The problem with longer progressions, however, is that listeners can get a little lost. Think of it this way: on a long journey, you want to have rest spots — places where you can pause and relax. You don’t need to be home to relax, but you do need to be able to put your feet up. On real journeys, those rest spots are hotels, restaurants, park benches… that sort of thing.
A long chord progression that doesn’t offer “rest spots” is like doing a 12-hour non-stop visit of a city. Even in a gorgeous city, everyone needs to be able to pause for a bit.
So in most tonal music (i.e., music in a key), your choices are either to create long progressions that give you occasional moments where the chords visit a new key area (prog rock and jazz often do this), or to create short progressions, where the tonic chord is visited fairly often, and represents the rest spot. Pop music usually uses this option.
“Beth”, written by Stan Penridge and recorded by Kiss, is a great example of a song that works very well with a long progression:
C C/F C Am F G/F Em E7 | Am G F Em D7 F G Am… F F/G C
Why this works is because of what happens in the middle. The chord E7 acts like a dominant chord, temporarily shifting the tonality toward Am. In our journey analogy, it’s like stopping at a hotel for the night. You’re not home, but you get a rest anyway.
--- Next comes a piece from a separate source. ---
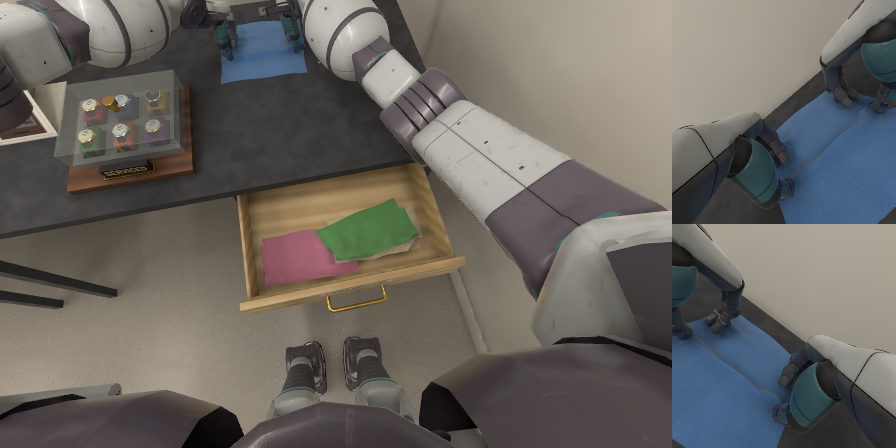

The progression then continues, pulling the listener back to C major.
If you want to experiment with long progressions, you can avoid the problem that often comes with using too many chords by doing what the song “Beth” does: provide a spot in the middle that acts like a kind of temporary change of key, then moving back to the original key.
The sense of rest naturally happens when you take a chord that’s usually minor in your key of choice, make it major, and then follow it with a chord whose root is 4 notes higher (E7 to Am, for example).
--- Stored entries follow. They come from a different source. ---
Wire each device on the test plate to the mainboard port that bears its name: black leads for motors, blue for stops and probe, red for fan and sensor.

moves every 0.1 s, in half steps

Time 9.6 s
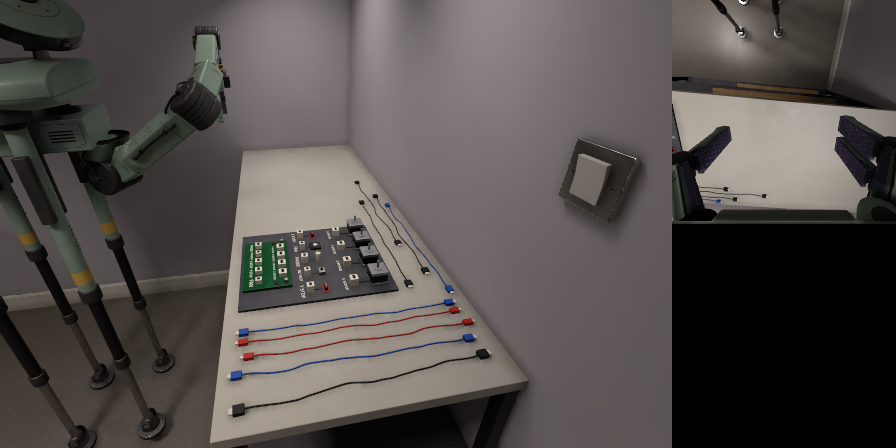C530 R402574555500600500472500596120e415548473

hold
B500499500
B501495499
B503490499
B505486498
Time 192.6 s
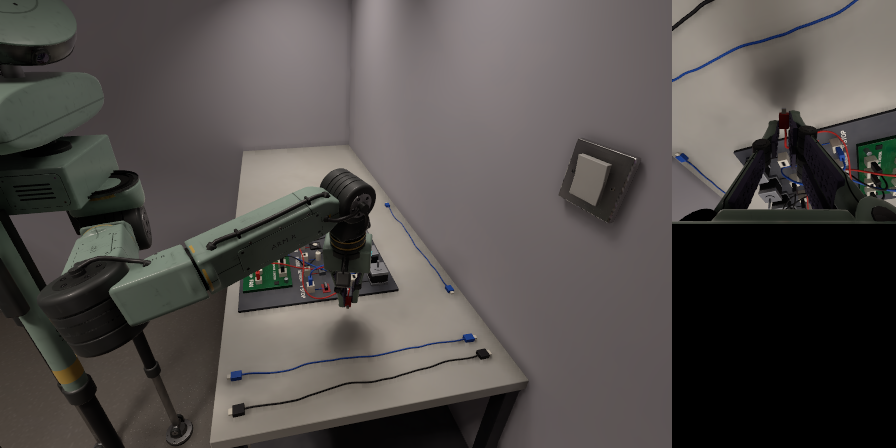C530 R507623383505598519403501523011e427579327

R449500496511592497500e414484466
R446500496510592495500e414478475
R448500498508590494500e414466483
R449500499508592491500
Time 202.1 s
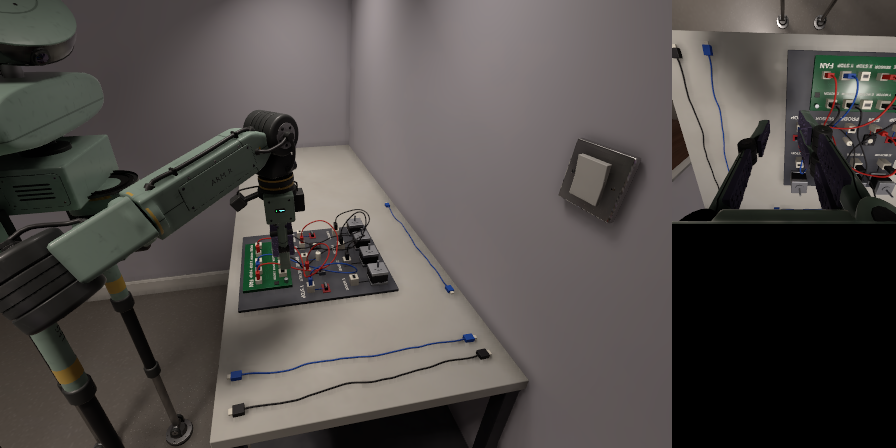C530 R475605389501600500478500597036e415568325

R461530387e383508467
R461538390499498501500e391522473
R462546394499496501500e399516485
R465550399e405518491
You’ll notice that Elton John does this slightly differently with the chords for Crocodile Rock:
G Bm C G D G Bm C G C D | Em A7 D7 G E A7 D7 G C G
In this case, the progression moves abruptly to Em, and then gives a series of circle-of-fifths progressions that keep pulling back to G, the key of the song. So even though the progression is rather long, it keeps G strongly within its sight.